Criminal gangs generate so many viruses for two main reasons. Firstly, many variants of essentially the same malicious program can cause problems for anti-virus software which can only reliably defend against threats it is aware of. Secondly, in the past security firms have tended to focus on the big outbreaks. By staging a series of small outbreaks the criminals hope to go unnoticed while their family of viruses racks up victims. Another statistic from Sophos reveals how the tactics of the online criminal groups are changing. Before 2008 the preferred method of attack was a booby-trapped attachment circulating by e-mail. Provocative, pornographic and personal subject lines were used to trick people into opening the attachment. Anyone doing so risked having hi-tech criminals hijack their home computer and turn them to their own nefarious ends.

For Mikko Hypponen, chief research officer at F-Secure, 2008 was the year in which some hi-tech criminals got much more sophisticated. The best example of this, he said, was the virus known as Mebroot. "We saw it very early in the year and it continues to be a very complicated case," he said. One of its most remarkable features is its built-in bug reporting system, said Mr Hypponen. When Mebroot is detected or malfunctions revealing its presence it sends off a report to its creators who then turn out a new version with the bug fixed. "It's amazing that the bad guys were capable of pulling this off," said Mr Hypponen. Dan Hubbard from Websense said 2008 was also notable for some hi-tech criminals turning away from viruses completely and embraced another way to make money. Many, he said, were turning out bogus security programs that look legitimate but do not work. Once installed they purport to carry out a detailed scan of a machine and always turn up many instances of spyware and other malicious programs.
Cleaning up a machine using one of the bogus security programs always involves a fee, said Mr Hubbard. "They are testing legal boundaries that are a grey area right now," said Mr Hubbard. In mid-December 2008 the US Federal Trade Commission won a restraining order to shut down several firms that ran so-called "scareware" scams. Research by Israeli security company Finjan suggests that up to five million people around the world have fallen victim to such scams. A US court granted the FTC an injunction which stopped those behind the scareware products advertise their products, from making false claims about their efficacy and froze assets in the hope that duped customers could be refunded.

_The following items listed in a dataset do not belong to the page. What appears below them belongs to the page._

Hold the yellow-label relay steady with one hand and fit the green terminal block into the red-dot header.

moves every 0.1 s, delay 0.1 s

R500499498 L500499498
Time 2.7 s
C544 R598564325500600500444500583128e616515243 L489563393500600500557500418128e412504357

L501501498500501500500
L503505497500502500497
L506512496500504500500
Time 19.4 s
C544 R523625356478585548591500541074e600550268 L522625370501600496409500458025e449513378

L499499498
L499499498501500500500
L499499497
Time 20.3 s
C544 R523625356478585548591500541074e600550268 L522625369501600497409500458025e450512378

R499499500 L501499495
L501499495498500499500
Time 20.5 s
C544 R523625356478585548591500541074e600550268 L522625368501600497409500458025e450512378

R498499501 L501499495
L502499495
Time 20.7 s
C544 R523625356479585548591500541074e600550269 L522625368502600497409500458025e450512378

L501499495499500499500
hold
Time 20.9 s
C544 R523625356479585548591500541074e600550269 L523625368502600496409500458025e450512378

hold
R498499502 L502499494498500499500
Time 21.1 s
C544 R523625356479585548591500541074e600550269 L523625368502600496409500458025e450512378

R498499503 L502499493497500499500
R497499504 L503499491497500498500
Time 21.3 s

2008 also saw other big successes against criminals. In mid-November spam volumes around the world plummeted briefly following the closure of US network firm McColo. Despite this, said Mr Hypponen, 2008 was a good year for the bad guys. The successes, he said, came due to action by ISPs, other net bodies and the media rather than from the action of law enforcement agencies. This was mainly due, he said, to the trans-national nature of hi-tech crime that made it very difficult to quickly carry out an investigation and make arrests. "The vast majority of these cases do not seem to go anywhere," he said.